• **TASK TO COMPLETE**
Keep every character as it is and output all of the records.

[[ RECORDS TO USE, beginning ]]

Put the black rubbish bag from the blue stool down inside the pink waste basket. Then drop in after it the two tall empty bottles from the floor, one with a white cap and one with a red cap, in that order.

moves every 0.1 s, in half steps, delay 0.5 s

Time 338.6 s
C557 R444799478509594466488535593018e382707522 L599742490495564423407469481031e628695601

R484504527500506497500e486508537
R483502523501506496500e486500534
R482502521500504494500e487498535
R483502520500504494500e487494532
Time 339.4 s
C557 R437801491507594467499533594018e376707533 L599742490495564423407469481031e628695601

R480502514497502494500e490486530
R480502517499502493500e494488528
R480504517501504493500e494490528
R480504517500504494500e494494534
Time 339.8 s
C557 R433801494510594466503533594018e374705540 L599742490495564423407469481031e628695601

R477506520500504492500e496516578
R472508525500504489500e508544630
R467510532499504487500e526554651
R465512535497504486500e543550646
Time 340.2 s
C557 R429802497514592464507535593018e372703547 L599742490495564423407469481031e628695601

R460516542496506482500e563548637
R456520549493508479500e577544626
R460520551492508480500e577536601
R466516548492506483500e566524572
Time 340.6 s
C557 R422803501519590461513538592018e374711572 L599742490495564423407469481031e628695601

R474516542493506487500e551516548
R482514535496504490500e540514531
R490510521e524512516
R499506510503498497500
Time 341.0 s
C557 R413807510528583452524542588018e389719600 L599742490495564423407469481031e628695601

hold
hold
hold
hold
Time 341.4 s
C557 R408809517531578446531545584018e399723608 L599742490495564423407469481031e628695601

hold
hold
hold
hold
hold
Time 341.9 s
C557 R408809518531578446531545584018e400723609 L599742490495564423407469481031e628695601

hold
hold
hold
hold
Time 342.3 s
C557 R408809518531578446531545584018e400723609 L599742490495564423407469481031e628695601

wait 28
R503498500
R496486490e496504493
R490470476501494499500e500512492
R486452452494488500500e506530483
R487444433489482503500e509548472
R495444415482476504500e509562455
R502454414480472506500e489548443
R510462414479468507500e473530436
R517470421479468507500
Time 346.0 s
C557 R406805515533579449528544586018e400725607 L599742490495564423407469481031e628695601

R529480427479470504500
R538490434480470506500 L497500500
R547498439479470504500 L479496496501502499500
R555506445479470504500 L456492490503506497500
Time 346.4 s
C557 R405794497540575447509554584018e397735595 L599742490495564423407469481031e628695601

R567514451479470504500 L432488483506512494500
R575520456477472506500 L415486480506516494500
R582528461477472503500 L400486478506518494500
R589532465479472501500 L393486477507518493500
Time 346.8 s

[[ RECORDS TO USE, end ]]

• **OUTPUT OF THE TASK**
Put the black rubbish bag from the blue stool down inside the pink waste basket. Then drop in after it the two tall empty bottles from the floor, one with a white cap and one with a red cap, in that order.

moves every 0.1 s, in half steps, delay 0.5 s

Time 338.6 s
C557 R444799478509594466488535593018e382707522 L599742490495564423407469481031e628695601

R484504527500506497500e486508537
R483502523501506496500e486500534
R482502521500504494500e487498535
R483502520500504494500e487494532
Time 339.4 s
C557 R437801491507594467499533594018e376707533 L599742490495564423407469481031e628695601

R480502514497502494500e490486530
R480502517499502493500e494488528
R480504517501504493500e494490528
R480504517500504494500e494494534
Time 339.8 s
C557 R433801494510594466503533594018e374705540 L599742490495564423407469481031e628695601

R477506520500504492500e496516578
R472508525500504489500e508544630
R467510532499504487500e526554651
R465512535497504486500e543550646
Time 340.2 s
C557 R429802497514592464507535593018e372703547 L599742490495564423407469481031e628695601

R460516542496506482500e563548637
R456520549493508479500e577544626
R460520551492508480500e577536601
R466516548492506483500e566524572
Time 340.6 s
C557 R422803501519590461513538592018e374711572 L599742490495564423407469481031e628695601

R474516542493506487500e551516548
R482514535496504490500e540514531
R490510521e524512516
R499506510503498497500
Time 341.0 s
C557 R413807510528583452524542588018e389719600 L599742490495564423407469481031e628695601

hold
hold
hold
hold
Time 341.4 s
C557 R408809517531578446531545584018e399723608 L599742490495564423407469481031e628695601

hold
hold
hold
hold
hold
Time 341.9 s
C557 R408809518531578446531545584018e400723609 L599742490495564423407469481031e628695601

hold
hold
hold
hold
Time 342.3 s
C557 R408809518531578446531545584018e400723609 L599742490495564423407469481031e628695601

wait 28
R503498500
R496486490e496504493
R490470476501494499500e500512492
R486452452494488500500e506530483
R487444433489482503500e509548472
R495444415482476504500e509562455
R502454414480472506500e489548443
R510462414479468507500e473530436
R517470421479468507500
Time 346.0 s
C557 R406805515533579449528544586018e400725607 L599742490495564423407469481031e628695601

R529480427479470504500
R538490434480470506500 L497500500
R547498439479470504500 L479496496501502499500
R555506445479470504500 L456492490503506497500
Time 346.4 s
C557 R405794497540575447509554584018e397735595 L599742490495564423407469481031e628695601

R567514451479470504500 L432488483506512494500
R575520456477472506500 L415486480506516494500
R582528461477472503500 L400486478506518494500
R589532465479472501500 L393486477507518493500
Time 346.8 s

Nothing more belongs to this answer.